Imaginé sus labios, confusos, bajo los míos. Era un mal martes. Un martes de mierda. Volvía a casa con tanta rabia en mi interior que sólo pensaba en destrozar los muros de ladrillo que me llevaban a una casa desconocida. Y él llegaba a mí. Aparecía de la nada. Y en mi enfado con el mundo, en mi ira conmigo misma, le pegaba. Brutalmente. Ferozmente. Y mis turbios deseos de violencia se convertían en sed de sus labios. Y acababa desgarrándole el alma, devorando sus sueños, a través de su boca.

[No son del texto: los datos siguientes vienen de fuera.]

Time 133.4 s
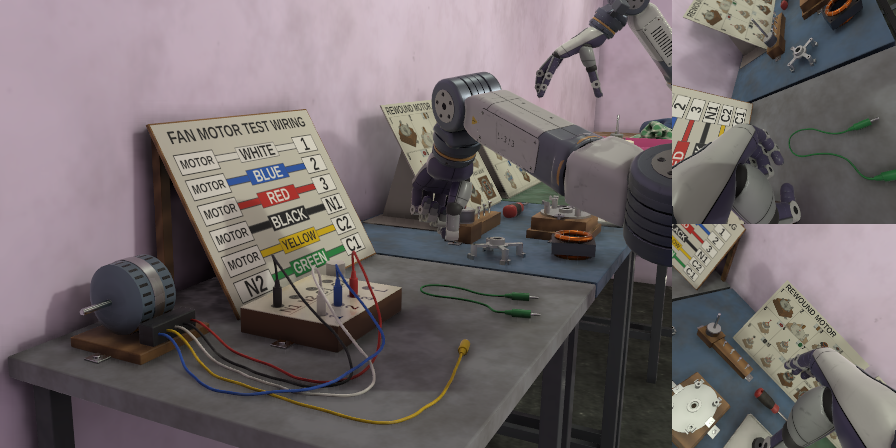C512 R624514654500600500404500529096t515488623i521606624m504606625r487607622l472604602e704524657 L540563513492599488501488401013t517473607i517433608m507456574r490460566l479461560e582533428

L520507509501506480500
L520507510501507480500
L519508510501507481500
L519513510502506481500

Llovía mucho en ese sueño. Tanto, que desperté con la almohada empapada de sueños rotos.
Los imaginé también en secreto, mientras me miraba de reojo en público. Imaginé sus manos sobre mi rodilla. Nada más. La pureza de los actos más inocentes puede llevar al más impuro de los sueños. Imaginé sus labios desde la distancia, mientras pretendía no mirarlo. Los imaginé tan en secreto que todo el mundo era consciente de mi deseo.
Imaginé sus labios de mil maneras.
Los imaginé sobre los labios de otra mujer. Fue un sueño que no quiero recordar. Pero también resultó ser el que más sentido tenía de todas esas reminiscencias mórficas*.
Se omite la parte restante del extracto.